Speed quirk: redundant line gives six-fold speedup

rafi rafi at free.fr
Thu Aug 25 15:55:32 EDT 2005


Stelios Xanthakis wrote:
> Mark Dickinson wrote:
> 
>> I have a simple 192-line Python script that begins with the line:
>>
>> dummy0 = 47
>>
>> The script runs in less than 2.5 seconds.  The variable dummy0 is never
>> referenced again, directly or indirectly, by the rest of the script.
>>
>> Here's the surprise: if I remove or comment out this first line, the
>> script takes more than 15 seconds to run.  So it appears that adding a
>> redundant line produces a spectacular six-fold increase in speed!
>>
>> (Actually, I had to add 29 dummy lines at the beginning of the code to
>> get the speed increase; if any one of these lines is removed the
>> running time reverts to around 15 seconds again.)
>>
>> Questions:
>>
>> (1) Can anyone else reproduce this behaviour, or is it just some quirk
>>     of my setup?
>> (2) Any possible explanations?  Is there some optimization that kicks
>>     in at a certain number of lines, or at a certain length of
>>     bytecode?
>> (3) If (2), is there some way to force the optimization, so that I can
>>     get the speed increase without having to add the extra lines?
>>
> 
> Hi.
> 
> I haven't been able to reproduce this but I had a similar case
> before (a program that some times crashed and some times worked
> perfectly and the difference was whitespace in the comments!!!).
> 
> After lots of wondering and thinking that I must be dreaming
> (luckily I had pyvm which also crashed but for different amounts
> of whitespace), it was solved.  The explanation is this: hash
> and comparison of objects depends on the state of the memory
> allocator.  A sample case is this:
> 
>     class A: pass
>     dummy0=47  # comment this to get a different result for min
>     a=A()
>     b=A()
>     print min (a, b)
> 
> the result of 'min' is not only non-deterministic but also depends
> on whether other things have been allocated before.  The same
> thing can happen for 'dictionary.keys()' if the keys are objects
> and 'iterate-over-set' when the set contains objects.

I do not get the point here: isn't min comparing the adress in memory as 
there is nothing else to compare?

[python 2.4.1 on ubuntu linux]

On 10 runs from within emacs I had about 50% for `a' and 50% for `b' 
returned by min (a,b). It was the same without the dummy0=47.

On 10 runs from the command line I had always `a' returned (with and 
without the dummy). The only difference was the address of b's object.
(For all the run of each case the two addresses were exactly the same)

For your first post:

On 10 tests run for each case (average time, but each time was never 
different one from the other more that .02s)

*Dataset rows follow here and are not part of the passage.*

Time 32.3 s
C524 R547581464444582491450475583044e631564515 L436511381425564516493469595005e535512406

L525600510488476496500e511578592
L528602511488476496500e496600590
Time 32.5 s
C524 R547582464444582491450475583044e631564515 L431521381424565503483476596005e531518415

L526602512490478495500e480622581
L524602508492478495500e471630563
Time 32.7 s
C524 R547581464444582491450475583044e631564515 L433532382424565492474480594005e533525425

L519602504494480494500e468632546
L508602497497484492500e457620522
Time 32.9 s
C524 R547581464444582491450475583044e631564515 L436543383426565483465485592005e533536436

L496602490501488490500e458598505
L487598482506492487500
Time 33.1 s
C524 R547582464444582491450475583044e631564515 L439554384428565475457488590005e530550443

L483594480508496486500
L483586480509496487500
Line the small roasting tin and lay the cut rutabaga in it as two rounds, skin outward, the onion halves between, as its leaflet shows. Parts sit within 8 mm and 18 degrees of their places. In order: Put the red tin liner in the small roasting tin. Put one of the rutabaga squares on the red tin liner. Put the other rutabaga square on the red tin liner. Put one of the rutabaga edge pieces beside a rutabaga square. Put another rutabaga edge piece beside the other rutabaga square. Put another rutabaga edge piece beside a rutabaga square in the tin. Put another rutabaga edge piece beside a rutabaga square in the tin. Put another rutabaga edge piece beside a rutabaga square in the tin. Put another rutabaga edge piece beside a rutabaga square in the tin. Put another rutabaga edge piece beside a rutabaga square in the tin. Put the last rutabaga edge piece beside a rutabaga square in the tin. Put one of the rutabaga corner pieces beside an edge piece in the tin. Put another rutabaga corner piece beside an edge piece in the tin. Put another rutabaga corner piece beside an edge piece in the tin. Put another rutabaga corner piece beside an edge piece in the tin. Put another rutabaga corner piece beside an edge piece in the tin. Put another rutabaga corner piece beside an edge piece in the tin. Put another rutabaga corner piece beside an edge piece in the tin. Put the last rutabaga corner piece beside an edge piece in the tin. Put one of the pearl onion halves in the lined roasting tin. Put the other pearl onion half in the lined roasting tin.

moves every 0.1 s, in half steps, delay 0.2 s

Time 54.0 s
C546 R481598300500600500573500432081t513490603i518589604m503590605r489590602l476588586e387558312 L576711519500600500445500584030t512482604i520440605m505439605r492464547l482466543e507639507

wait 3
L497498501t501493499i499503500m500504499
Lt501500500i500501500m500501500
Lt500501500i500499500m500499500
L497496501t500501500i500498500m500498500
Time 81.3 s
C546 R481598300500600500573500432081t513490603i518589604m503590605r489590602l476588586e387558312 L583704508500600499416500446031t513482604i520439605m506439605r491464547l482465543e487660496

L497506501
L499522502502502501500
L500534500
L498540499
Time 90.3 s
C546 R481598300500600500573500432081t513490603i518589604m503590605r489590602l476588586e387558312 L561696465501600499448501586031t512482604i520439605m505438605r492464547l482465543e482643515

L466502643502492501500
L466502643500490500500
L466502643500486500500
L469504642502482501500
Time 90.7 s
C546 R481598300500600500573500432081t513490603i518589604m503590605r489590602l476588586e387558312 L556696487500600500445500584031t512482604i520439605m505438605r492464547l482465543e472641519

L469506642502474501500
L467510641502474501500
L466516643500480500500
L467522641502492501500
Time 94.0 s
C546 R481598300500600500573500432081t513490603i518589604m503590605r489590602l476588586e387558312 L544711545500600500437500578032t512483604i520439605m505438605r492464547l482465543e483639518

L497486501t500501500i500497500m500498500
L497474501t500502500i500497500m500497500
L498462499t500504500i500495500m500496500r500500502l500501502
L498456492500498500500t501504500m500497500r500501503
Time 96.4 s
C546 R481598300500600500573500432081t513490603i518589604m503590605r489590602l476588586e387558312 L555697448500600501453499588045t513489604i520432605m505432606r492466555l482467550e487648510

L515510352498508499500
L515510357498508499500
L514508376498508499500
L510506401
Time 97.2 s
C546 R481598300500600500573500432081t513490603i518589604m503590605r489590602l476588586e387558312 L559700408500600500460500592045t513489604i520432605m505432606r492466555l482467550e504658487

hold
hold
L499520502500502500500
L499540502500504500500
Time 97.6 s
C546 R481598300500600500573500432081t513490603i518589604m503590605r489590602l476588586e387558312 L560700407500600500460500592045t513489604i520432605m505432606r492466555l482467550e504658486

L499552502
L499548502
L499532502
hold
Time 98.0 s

0.554 when the 28 dummies are in place
6.679 when commented out, removed or put in a single multiline string
2.576 when putting the 28 dummies in a list or a dict using a for loop
7.195 when creating the 28 dummies using an exec in a for loop

What about memory allocation that would be performed chunk by chunk by 
the interpreter? Then being at the end or at the beginning of a chunk 
may not be the same for processing? All the instructions of the program 
would then be in the cpu cache for example in the same block while in 
the other case theyr would be in two distinct block -> thus less caching 
for the cpu... [this particular problem arose when I was working several 
year ago on a persistent object manager for a distributed operating system]

-- 
rafi

	"Imagination is more important than knowledge."